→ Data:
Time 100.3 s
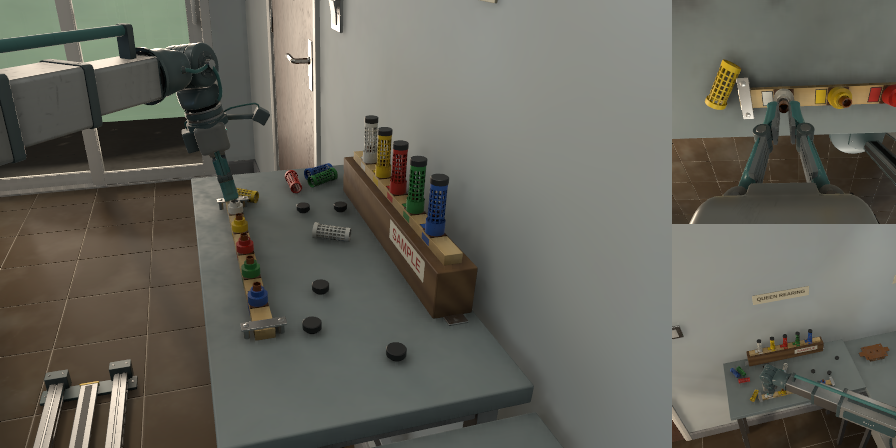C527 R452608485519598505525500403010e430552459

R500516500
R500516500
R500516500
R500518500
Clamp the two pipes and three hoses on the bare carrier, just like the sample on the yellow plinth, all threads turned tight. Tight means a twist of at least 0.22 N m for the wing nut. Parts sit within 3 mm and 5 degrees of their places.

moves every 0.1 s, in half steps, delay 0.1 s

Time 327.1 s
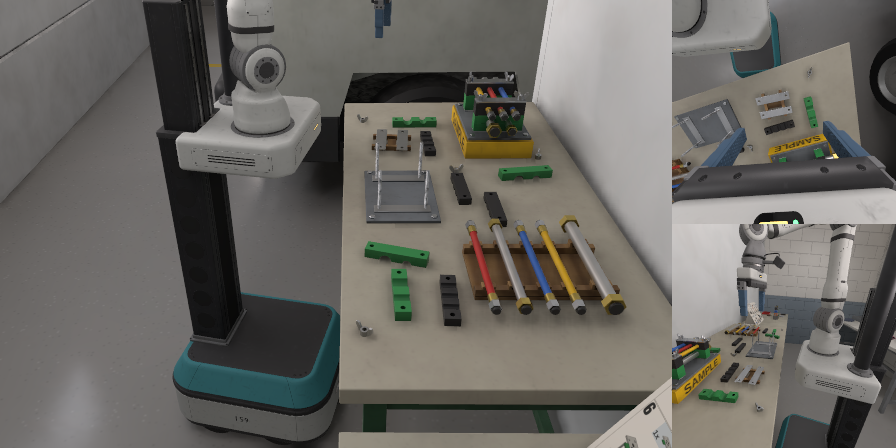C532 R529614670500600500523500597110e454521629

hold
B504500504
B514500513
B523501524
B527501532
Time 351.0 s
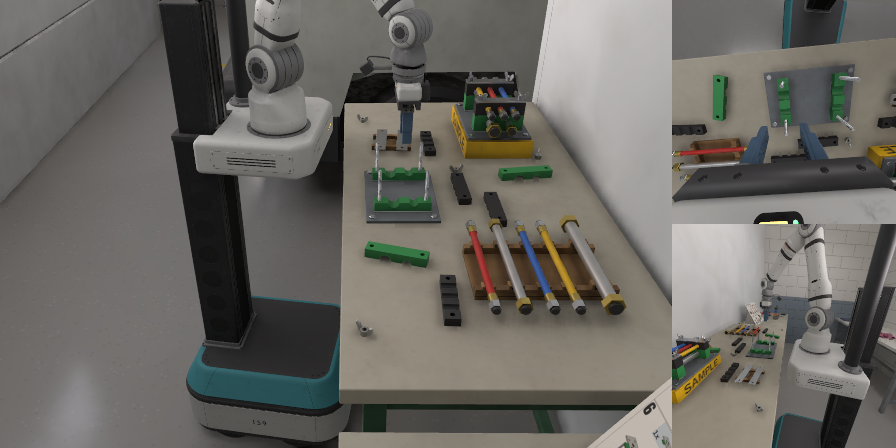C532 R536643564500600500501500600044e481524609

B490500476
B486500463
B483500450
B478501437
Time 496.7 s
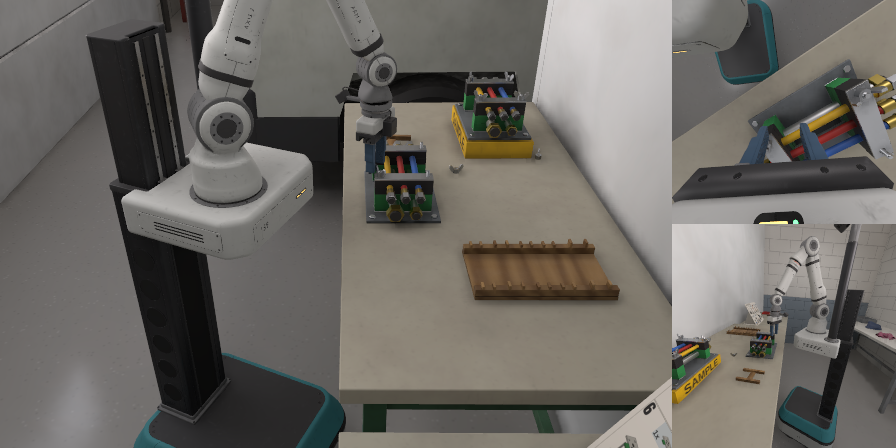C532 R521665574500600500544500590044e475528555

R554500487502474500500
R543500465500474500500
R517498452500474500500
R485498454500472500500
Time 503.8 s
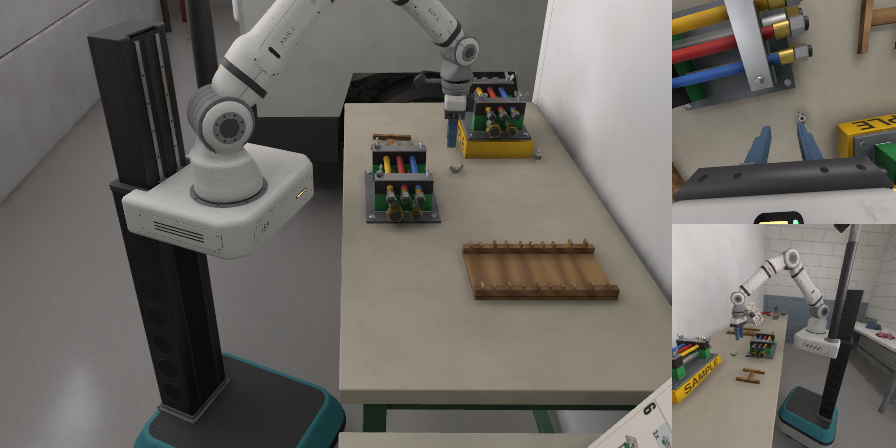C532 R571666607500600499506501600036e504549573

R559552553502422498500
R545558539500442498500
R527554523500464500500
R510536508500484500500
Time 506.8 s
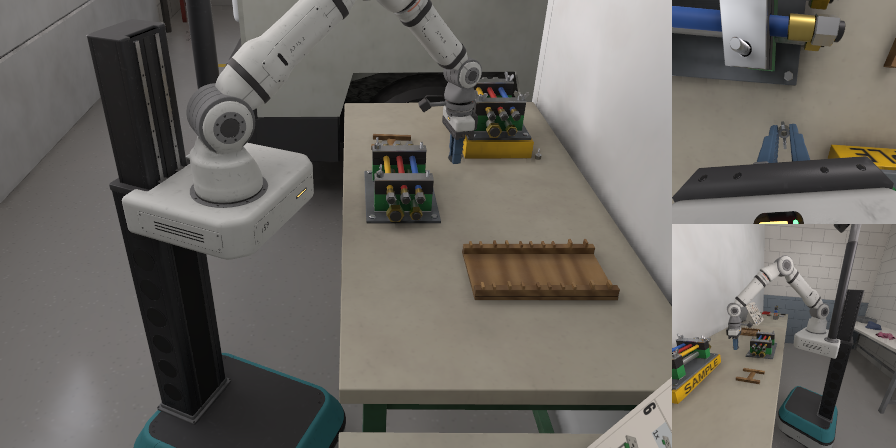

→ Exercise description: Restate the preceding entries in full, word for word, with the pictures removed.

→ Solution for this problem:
Time 100.3 s
C527 R452608485519598505525500403010e430552459

R500516500
R500516500
R500516500
R500518500
Clamp the two pipes and three hoses on the bare carrier, just like the sample on the yellow plinth, all threads turned tight. Tight means a twist of at least 0.22 N m for the wing nut. Parts sit within 3 mm and 5 degrees of their places.

moves every 0.1 s, in half steps, delay 0.1 s

Time 327.1 s
C532 R529614670500600500523500597110e454521629

hold
B504500504
B514500513
B523501524
B527501532
Time 351.0 s
C532 R536643564500600500501500600044e481524609

B490500476
B486500463
B483500450
B478501437
Time 496.7 s
C532 R521665574500600500544500590044e475528555

R554500487502474500500
R543500465500474500500
R517498452500474500500
R485498454500472500500
Time 503.8 s
C532 R571666607500600499506501600036e504549573

R559552553502422498500
R545558539500442498500
R527554523500464500500
R510536508500484500500
Time 506.8 s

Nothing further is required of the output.